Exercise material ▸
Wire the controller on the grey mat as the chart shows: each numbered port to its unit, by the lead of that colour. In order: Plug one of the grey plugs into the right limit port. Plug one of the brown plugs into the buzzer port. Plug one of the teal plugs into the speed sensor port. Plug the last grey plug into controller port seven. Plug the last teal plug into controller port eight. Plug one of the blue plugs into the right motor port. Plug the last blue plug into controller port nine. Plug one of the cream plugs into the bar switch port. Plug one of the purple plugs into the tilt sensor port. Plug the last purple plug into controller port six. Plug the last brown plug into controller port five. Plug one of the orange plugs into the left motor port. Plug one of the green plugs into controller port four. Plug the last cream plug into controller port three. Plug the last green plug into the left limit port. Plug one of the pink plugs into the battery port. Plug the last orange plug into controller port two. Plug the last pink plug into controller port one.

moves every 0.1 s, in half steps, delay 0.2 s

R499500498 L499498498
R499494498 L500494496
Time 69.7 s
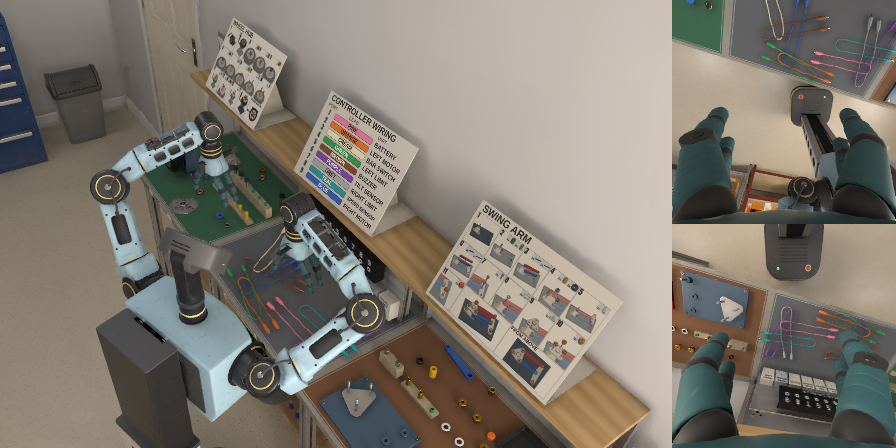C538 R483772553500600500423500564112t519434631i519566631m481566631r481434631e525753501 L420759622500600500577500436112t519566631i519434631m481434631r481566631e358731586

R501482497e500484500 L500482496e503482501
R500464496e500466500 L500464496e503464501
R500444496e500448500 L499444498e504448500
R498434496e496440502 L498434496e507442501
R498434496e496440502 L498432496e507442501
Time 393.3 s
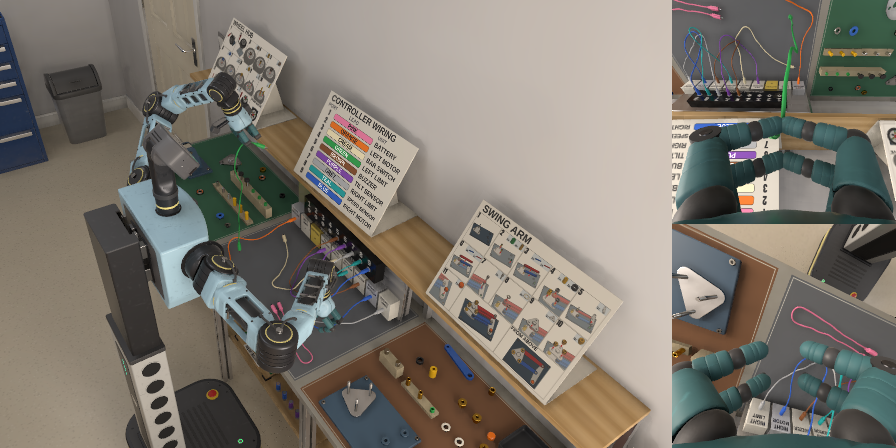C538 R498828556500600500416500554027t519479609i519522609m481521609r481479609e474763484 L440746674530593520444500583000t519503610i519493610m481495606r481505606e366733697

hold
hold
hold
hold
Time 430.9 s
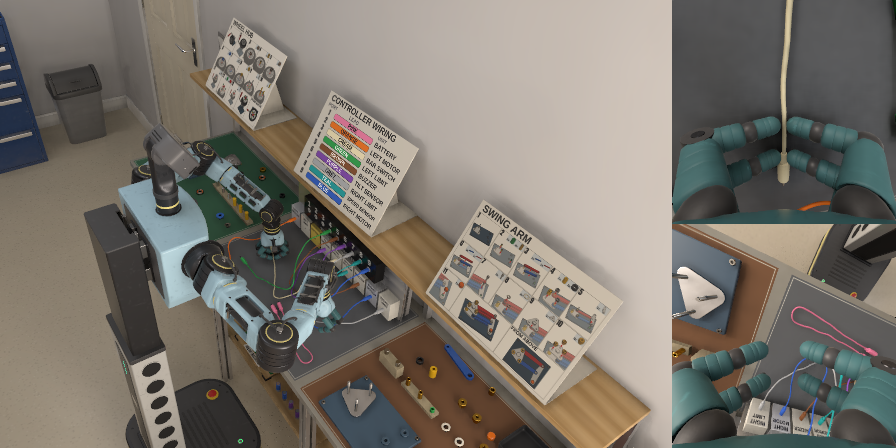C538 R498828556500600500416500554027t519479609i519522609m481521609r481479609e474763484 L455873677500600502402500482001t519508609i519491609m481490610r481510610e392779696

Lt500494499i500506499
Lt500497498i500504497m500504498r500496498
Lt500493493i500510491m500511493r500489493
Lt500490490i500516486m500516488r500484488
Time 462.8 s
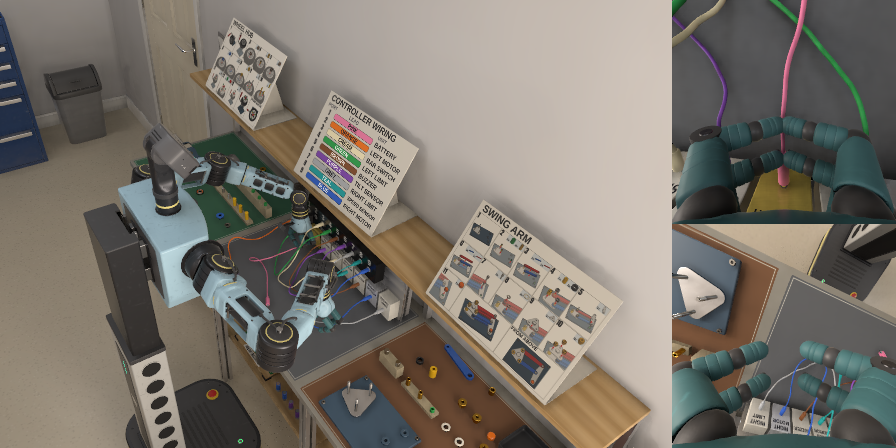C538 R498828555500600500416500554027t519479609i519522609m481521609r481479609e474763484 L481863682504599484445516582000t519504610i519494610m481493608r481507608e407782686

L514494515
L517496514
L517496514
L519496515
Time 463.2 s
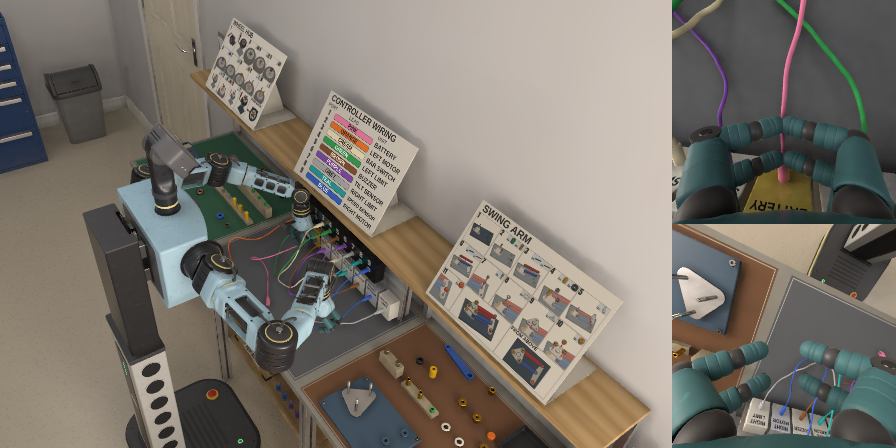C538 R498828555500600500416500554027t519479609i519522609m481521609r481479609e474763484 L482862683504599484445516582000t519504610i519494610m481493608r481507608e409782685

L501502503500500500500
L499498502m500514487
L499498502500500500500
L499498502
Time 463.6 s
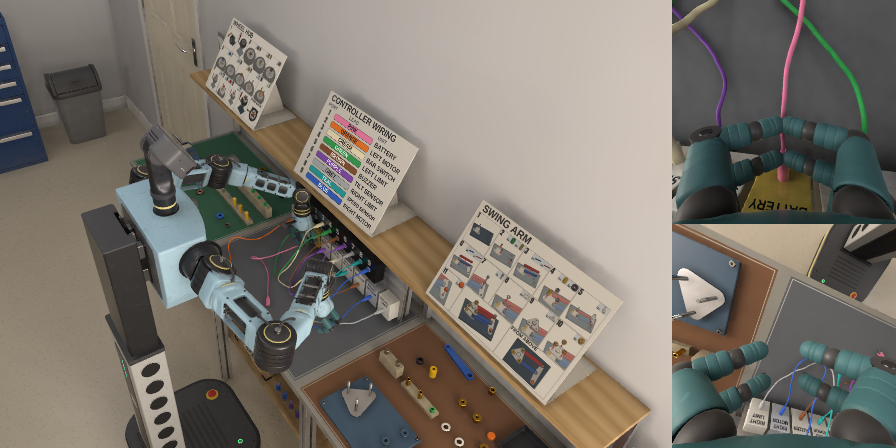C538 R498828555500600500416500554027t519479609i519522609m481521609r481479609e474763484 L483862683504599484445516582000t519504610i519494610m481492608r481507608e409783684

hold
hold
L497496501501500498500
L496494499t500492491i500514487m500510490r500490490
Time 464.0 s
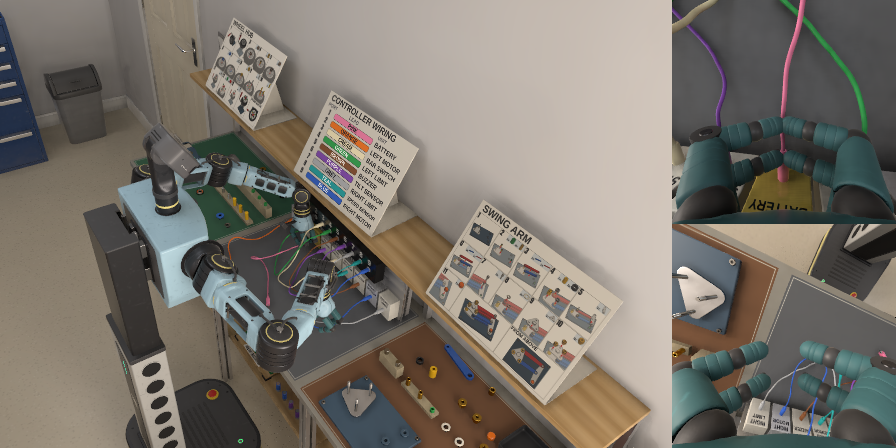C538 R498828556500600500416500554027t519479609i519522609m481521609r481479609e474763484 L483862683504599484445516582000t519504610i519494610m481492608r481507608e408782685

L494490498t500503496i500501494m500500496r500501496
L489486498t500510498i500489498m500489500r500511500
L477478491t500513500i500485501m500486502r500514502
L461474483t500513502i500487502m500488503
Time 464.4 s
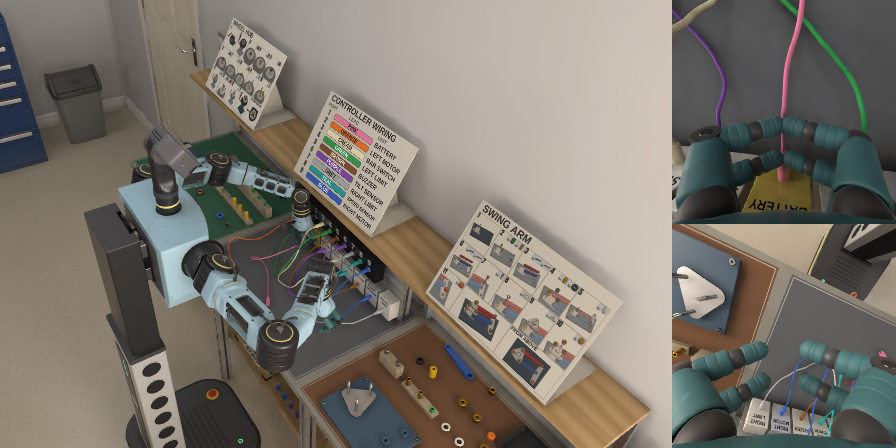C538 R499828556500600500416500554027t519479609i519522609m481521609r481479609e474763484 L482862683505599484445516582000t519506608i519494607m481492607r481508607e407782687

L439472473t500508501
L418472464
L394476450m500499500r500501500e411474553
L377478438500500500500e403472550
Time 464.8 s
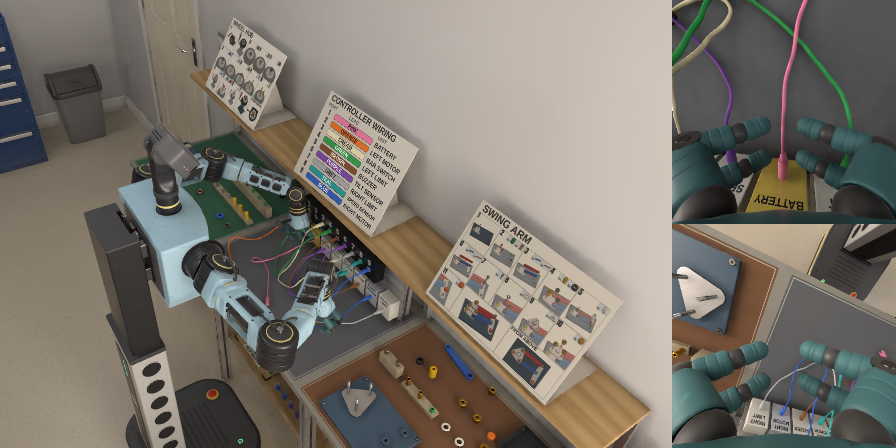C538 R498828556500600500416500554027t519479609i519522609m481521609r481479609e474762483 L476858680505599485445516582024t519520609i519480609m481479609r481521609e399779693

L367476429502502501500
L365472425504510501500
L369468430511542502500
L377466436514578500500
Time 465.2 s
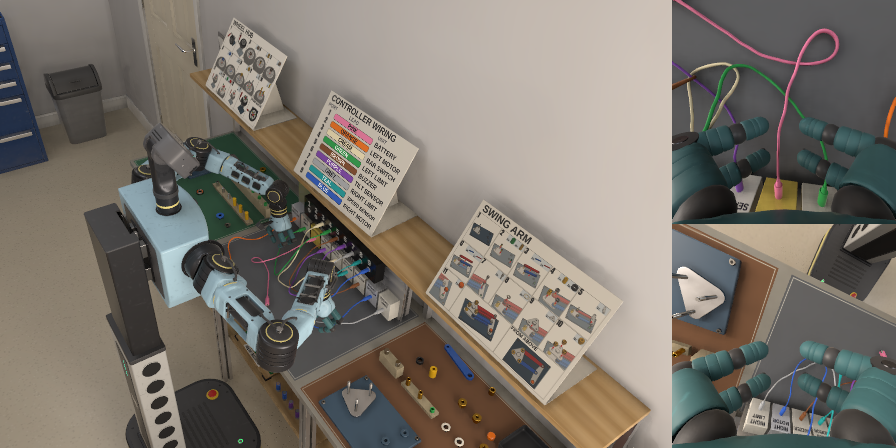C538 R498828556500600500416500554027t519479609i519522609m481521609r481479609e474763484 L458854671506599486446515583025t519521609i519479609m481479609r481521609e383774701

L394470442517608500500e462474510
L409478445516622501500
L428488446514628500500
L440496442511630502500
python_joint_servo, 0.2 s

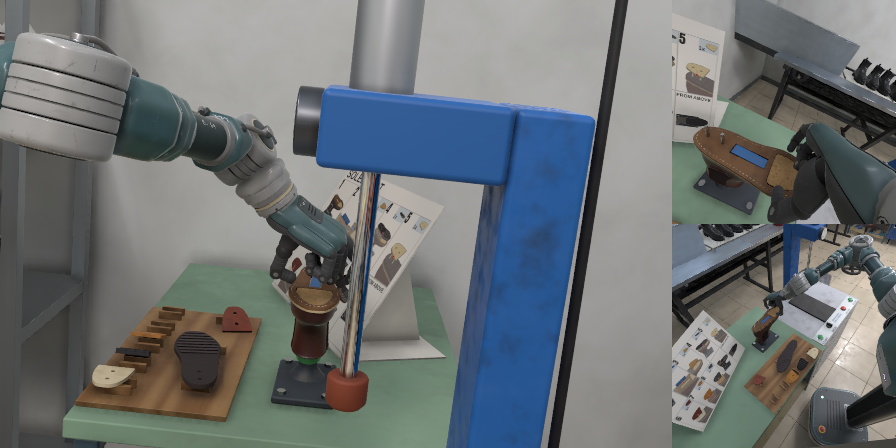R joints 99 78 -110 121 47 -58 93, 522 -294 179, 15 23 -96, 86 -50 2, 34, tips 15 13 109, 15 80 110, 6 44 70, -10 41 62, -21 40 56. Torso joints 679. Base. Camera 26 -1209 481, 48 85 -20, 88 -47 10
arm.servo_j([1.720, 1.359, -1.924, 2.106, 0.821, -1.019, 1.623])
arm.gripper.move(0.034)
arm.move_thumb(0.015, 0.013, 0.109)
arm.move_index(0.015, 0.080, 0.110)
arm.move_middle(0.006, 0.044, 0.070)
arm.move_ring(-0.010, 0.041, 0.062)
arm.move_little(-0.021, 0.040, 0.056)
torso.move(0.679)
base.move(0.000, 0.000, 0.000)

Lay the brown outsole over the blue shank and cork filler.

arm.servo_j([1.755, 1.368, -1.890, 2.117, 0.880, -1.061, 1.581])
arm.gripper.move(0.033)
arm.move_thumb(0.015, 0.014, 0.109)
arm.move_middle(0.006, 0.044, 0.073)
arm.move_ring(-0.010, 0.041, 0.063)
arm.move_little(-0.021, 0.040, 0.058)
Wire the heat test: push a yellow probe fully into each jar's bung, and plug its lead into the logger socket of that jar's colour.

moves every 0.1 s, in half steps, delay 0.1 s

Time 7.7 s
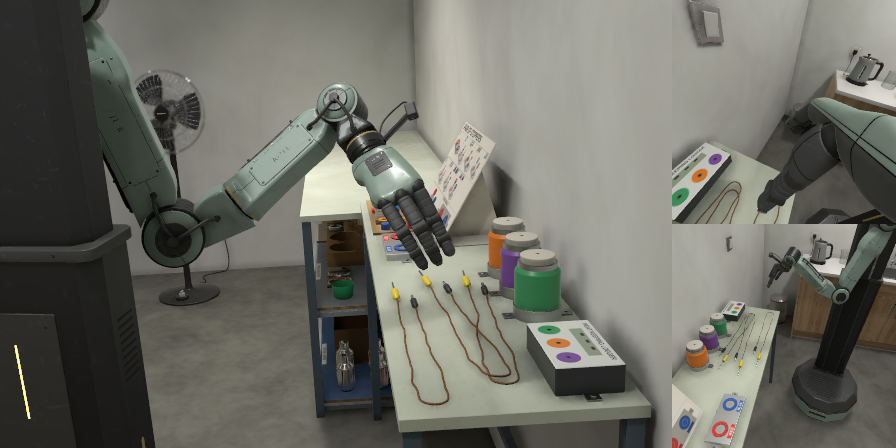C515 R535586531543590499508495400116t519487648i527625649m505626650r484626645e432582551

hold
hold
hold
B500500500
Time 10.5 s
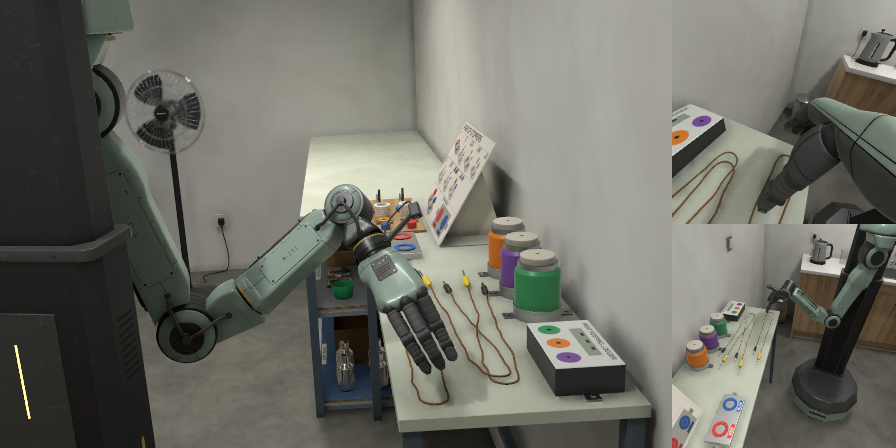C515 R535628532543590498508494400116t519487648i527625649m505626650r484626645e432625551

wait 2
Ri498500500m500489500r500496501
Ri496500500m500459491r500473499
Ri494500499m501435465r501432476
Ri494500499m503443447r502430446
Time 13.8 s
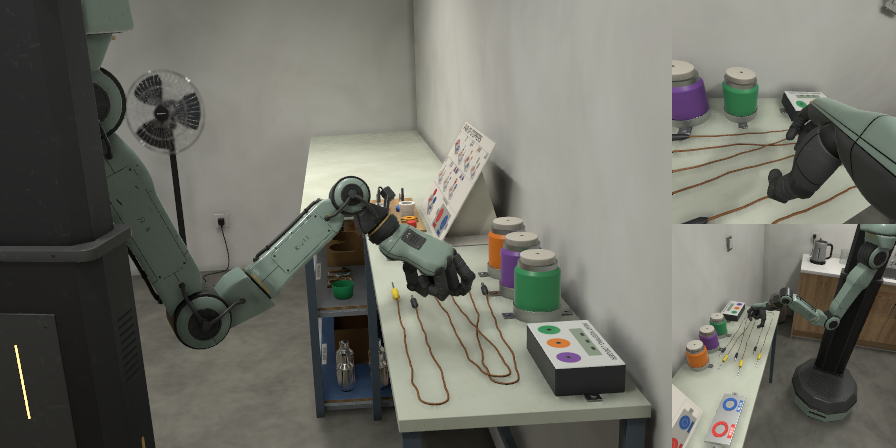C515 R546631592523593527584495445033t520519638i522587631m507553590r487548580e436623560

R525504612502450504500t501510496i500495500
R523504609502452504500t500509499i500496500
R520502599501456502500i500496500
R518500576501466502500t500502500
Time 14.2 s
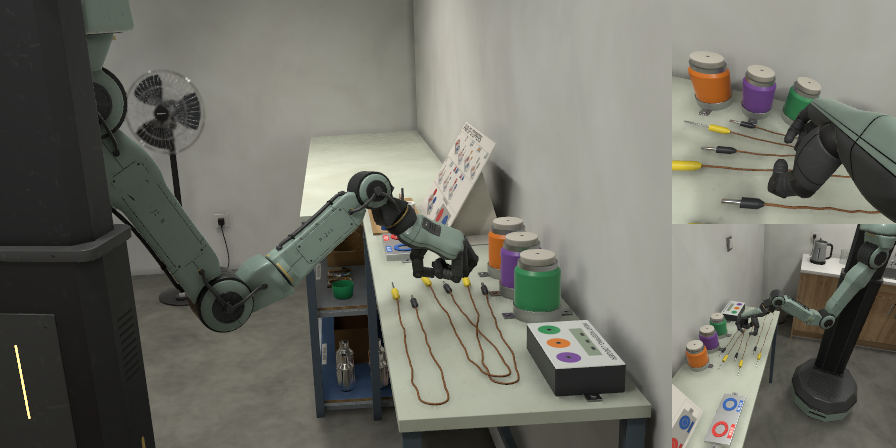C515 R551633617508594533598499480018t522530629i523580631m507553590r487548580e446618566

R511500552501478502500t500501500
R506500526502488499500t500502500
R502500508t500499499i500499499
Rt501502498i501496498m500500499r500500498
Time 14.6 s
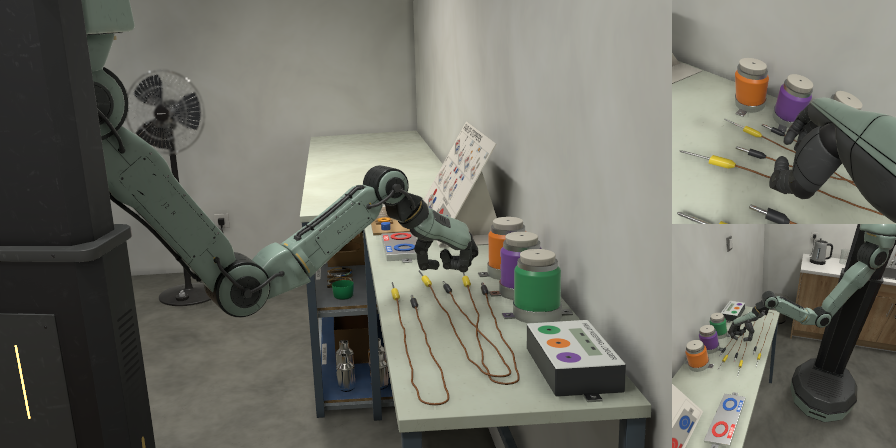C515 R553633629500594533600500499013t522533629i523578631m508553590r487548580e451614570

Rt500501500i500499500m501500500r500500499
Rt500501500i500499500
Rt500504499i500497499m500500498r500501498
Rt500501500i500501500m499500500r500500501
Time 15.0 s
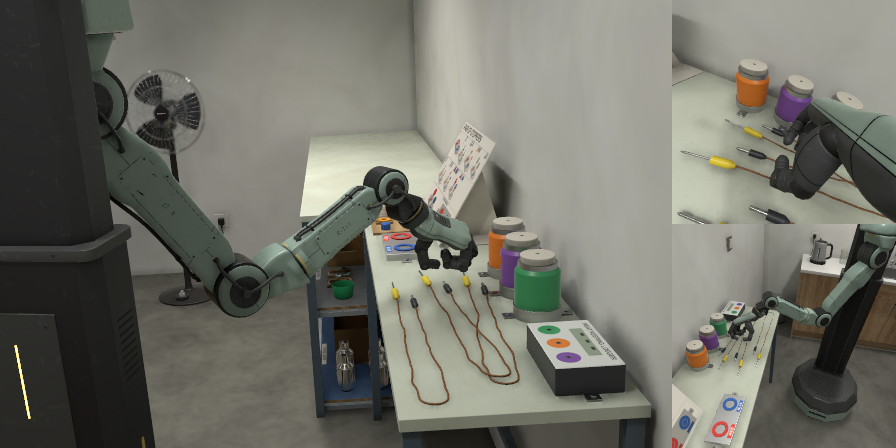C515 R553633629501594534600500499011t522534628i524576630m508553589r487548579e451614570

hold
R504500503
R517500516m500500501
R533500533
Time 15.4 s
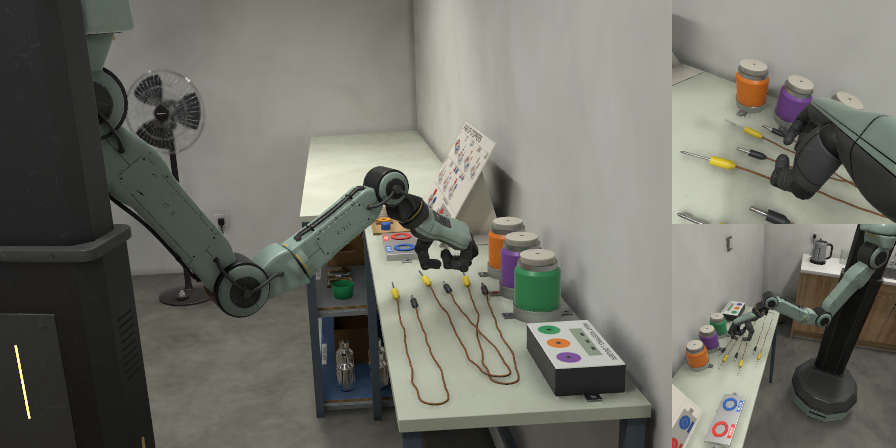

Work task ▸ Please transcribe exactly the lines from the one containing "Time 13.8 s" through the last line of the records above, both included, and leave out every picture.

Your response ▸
Time 13.8 s
C515 R546631592523593527584495445033t520519638i522587631m507553590r487548580e436623560

R525504612502450504500t501510496i500495500
R523504609502452504500t500509499i500496500
R520502599501456502500i500496500
R518500576501466502500t500502500
Time 14.2 s
C515 R551633617508594533598499480018t522530629i523580631m507553590r487548580e446618566

R511500552501478502500t500501500
R506500526502488499500t500502500
R502500508t500499499i500499499
Rt501502498i501496498m500500499r500500498
Time 14.6 s
C515 R553633629500594533600500499013t522533629i523578631m508553590r487548580e451614570

Rt500501500i500499500m501500500r500500499
Rt500501500i500499500
Rt500504499i500497499m500500498r500501498
Rt500501500i500501500m499500500r500500501
Time 15.0 s
C515 R553633629501594534600500499011t522534628i524576630m508553589r487548579e451614570

hold
R504500503
R517500516m500500501
R533500533
Time 15.4 s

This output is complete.